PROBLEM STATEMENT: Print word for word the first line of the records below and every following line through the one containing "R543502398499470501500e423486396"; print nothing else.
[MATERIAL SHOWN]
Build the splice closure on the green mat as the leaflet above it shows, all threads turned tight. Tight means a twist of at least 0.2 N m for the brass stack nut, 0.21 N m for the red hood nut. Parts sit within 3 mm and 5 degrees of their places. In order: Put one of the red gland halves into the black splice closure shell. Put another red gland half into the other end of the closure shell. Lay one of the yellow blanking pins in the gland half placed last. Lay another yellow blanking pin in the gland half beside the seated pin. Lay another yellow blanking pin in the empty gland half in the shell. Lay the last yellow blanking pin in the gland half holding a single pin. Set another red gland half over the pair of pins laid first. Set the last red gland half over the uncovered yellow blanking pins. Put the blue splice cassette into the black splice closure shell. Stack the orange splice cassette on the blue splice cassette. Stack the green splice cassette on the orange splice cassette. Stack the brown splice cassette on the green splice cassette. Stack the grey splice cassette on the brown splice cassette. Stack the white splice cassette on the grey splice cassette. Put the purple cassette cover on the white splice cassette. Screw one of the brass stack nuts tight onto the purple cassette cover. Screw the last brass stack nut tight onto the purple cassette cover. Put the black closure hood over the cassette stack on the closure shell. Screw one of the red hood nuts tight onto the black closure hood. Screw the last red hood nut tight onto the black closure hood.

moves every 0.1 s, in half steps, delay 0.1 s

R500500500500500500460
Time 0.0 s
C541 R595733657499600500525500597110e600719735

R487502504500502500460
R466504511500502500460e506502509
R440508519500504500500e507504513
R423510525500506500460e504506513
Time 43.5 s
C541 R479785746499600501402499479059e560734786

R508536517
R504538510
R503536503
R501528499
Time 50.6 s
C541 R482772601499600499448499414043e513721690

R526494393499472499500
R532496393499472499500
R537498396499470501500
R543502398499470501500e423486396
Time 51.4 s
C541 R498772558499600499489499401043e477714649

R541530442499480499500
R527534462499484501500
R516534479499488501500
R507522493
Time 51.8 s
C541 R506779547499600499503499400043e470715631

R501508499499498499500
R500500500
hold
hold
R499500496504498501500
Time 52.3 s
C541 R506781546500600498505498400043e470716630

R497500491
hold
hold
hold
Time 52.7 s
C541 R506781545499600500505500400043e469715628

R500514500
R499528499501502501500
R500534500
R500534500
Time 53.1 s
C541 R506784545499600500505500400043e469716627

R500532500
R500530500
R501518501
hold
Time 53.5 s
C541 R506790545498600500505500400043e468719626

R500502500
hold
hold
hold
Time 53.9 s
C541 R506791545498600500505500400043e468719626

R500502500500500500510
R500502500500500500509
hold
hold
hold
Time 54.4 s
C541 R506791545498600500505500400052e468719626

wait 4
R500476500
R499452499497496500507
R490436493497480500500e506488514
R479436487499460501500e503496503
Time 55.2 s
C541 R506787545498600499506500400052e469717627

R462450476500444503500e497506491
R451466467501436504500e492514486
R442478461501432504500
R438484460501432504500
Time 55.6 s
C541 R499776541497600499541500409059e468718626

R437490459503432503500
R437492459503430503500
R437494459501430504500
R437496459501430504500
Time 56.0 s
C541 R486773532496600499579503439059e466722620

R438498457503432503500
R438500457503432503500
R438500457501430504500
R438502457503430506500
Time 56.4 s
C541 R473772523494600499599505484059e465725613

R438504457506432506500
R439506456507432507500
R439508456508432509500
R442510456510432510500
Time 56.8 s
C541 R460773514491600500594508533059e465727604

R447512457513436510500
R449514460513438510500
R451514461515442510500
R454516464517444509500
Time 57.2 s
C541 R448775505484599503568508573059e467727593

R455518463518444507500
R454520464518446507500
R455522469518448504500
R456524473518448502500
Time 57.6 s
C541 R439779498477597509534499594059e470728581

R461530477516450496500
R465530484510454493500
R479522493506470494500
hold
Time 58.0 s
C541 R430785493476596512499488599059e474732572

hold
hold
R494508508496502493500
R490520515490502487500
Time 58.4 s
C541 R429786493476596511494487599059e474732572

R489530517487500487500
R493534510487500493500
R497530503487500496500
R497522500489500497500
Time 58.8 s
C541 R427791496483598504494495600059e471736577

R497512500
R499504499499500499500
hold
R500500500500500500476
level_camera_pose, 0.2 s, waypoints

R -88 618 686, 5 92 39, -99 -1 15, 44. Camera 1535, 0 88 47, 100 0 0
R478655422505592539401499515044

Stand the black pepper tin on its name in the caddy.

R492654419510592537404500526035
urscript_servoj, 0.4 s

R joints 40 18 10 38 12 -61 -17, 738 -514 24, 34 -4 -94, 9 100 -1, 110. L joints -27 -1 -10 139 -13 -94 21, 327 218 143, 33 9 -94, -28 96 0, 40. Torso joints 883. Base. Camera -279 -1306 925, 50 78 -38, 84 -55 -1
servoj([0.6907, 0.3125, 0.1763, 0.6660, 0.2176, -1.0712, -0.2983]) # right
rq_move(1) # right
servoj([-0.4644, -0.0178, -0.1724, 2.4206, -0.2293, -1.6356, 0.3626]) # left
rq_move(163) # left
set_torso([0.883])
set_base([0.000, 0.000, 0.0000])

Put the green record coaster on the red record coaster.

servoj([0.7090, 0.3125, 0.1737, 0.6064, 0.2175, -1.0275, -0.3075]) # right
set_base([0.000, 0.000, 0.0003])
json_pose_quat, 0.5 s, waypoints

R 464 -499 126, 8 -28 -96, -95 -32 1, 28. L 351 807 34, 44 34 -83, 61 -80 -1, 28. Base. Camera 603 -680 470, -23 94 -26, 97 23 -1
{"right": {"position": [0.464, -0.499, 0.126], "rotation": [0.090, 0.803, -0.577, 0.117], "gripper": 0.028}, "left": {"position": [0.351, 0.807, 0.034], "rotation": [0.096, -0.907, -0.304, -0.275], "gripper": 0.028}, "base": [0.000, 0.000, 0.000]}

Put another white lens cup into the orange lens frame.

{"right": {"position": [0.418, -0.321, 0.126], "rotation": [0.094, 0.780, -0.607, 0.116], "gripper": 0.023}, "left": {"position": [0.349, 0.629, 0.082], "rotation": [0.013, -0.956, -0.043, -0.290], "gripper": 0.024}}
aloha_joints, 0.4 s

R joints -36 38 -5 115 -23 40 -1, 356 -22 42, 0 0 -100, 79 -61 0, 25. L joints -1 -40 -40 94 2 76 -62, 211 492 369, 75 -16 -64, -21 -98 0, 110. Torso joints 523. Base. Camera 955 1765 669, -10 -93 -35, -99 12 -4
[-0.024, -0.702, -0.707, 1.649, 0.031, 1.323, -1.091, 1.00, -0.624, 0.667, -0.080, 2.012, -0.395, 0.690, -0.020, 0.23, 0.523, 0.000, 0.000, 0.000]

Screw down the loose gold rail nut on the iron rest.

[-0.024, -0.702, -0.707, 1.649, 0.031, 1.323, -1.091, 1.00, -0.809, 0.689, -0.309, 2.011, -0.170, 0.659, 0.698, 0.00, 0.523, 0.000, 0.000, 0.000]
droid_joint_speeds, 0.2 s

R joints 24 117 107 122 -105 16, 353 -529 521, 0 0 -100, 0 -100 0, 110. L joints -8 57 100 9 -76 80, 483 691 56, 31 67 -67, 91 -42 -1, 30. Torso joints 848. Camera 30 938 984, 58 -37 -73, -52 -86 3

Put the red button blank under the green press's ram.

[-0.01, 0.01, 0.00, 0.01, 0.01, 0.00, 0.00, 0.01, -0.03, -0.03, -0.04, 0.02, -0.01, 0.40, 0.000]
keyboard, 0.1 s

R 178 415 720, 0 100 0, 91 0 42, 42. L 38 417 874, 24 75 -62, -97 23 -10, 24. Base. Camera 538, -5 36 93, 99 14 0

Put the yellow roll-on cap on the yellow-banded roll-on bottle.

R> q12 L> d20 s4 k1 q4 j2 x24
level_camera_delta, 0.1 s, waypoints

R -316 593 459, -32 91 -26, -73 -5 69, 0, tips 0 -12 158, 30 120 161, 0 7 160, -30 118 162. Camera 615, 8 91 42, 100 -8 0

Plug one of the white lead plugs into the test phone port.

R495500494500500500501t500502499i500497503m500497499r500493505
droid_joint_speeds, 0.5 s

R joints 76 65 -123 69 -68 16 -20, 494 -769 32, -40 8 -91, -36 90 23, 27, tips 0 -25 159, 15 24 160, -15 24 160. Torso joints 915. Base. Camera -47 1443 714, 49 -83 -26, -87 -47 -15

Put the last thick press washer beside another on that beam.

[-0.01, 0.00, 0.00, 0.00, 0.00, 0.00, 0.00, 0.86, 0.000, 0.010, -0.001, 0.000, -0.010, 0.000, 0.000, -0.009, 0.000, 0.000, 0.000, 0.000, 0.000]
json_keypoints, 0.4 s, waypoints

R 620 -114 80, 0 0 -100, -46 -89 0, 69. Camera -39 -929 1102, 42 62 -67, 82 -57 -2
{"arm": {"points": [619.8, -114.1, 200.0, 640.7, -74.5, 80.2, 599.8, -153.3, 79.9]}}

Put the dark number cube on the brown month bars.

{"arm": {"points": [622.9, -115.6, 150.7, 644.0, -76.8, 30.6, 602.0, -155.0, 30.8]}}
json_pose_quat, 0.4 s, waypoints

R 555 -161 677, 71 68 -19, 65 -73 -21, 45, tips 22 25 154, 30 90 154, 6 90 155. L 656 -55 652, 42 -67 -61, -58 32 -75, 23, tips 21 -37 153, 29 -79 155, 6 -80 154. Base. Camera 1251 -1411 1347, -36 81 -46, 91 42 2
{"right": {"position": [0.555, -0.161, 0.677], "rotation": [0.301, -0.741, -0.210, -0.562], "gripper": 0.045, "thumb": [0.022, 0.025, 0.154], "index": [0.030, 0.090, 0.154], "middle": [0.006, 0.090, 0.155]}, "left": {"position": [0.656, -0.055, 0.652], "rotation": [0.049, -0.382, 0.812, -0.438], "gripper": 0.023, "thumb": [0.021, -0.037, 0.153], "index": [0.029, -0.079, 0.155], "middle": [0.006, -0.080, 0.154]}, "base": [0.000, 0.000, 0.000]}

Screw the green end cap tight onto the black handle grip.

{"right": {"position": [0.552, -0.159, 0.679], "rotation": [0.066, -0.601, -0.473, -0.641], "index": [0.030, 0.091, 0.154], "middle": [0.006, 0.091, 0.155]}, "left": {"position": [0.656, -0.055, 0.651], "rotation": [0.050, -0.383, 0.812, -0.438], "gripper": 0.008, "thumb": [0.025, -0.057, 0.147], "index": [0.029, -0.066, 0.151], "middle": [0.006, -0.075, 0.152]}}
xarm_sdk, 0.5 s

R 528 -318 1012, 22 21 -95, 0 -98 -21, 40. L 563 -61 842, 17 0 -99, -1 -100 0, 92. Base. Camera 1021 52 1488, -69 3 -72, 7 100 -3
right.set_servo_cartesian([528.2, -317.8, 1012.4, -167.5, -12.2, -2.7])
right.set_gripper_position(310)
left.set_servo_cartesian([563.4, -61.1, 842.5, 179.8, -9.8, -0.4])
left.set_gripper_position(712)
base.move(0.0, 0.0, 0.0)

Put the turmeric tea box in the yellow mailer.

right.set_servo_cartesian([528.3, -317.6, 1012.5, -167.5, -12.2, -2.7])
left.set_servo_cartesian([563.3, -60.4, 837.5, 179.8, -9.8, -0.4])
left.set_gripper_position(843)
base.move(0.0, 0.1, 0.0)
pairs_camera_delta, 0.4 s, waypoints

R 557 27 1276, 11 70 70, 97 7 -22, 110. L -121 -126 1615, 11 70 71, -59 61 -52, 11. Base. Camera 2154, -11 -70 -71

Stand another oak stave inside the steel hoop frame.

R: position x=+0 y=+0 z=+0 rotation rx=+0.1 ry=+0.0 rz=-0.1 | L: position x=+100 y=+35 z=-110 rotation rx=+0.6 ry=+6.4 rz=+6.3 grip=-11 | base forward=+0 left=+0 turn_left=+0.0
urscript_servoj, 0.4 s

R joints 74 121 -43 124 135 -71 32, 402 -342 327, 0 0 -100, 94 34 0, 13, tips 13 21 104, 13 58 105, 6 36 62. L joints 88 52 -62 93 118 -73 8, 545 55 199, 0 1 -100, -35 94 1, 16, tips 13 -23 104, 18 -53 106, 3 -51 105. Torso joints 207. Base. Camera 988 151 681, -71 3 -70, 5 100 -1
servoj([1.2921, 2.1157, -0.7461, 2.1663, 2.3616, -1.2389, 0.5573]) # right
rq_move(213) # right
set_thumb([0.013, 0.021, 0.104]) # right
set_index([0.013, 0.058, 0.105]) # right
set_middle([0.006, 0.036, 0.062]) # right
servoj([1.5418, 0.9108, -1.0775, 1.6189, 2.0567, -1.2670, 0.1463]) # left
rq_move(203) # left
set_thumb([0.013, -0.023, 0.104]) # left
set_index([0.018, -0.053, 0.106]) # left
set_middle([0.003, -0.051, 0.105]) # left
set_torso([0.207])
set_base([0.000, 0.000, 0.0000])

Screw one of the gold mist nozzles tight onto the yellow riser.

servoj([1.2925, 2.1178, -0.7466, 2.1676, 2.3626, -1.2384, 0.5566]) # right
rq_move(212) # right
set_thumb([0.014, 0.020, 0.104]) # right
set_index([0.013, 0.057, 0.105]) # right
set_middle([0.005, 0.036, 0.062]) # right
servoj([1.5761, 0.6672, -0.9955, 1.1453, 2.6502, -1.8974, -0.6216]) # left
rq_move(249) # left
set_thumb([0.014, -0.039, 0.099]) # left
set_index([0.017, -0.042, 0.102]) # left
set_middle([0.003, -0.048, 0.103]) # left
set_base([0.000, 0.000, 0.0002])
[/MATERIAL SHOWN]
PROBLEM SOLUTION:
Build the splice closure on the green mat as the leaflet above it shows, all threads turned tight. Tight means a twist of at least 0.2 N m for the brass stack nut, 0.21 N m for the red hood nut. Parts sit within 3 mm and 5 degrees of their places. In order: Put one of the red gland halves into the black splice closure shell. Put another red gland half into the other end of the closure shell. Lay one of the yellow blanking pins in the gland half placed last. Lay another yellow blanking pin in the gland half beside the seated pin. Lay another yellow blanking pin in the empty gland half in the shell. Lay the last yellow blanking pin in the gland half holding a single pin. Set another red gland half over the pair of pins laid first. Set the last red gland half over the uncovered yellow blanking pins. Put the blue splice cassette into the black splice closure shell. Stack the orange splice cassette on the blue splice cassette. Stack the green splice cassette on the orange splice cassette. Stack the brown splice cassette on the green splice cassette. Stack the grey splice cassette on the brown splice cassette. Stack the white splice cassette on the grey splice cassette. Put the purple cassette cover on the white splice cassette. Screw one of the brass stack nuts tight onto the purple cassette cover. Screw the last brass stack nut tight onto the purple cassette cover. Put the black closure hood over the cassette stack on the closure shell. Screw one of the red hood nuts tight onto the black closure hood. Screw the last red hood nut tight onto the black closure hood.

moves every 0.1 s, in half steps, delay 0.1 s

R500500500500500500460
Time 0.0 s
C541 R595733657499600500525500597110e600719735

R487502504500502500460
R466504511500502500460e506502509
R440508519500504500500e507504513
R423510525500506500460e504506513
Time 43.5 s
C541 R479785746499600501402499479059e560734786

R508536517
R504538510
R503536503
R501528499
Time 50.6 s
C541 R482772601499600499448499414043e513721690

R526494393499472499500
R532496393499472499500
R537498396499470501500
R543502398499470501500e423486396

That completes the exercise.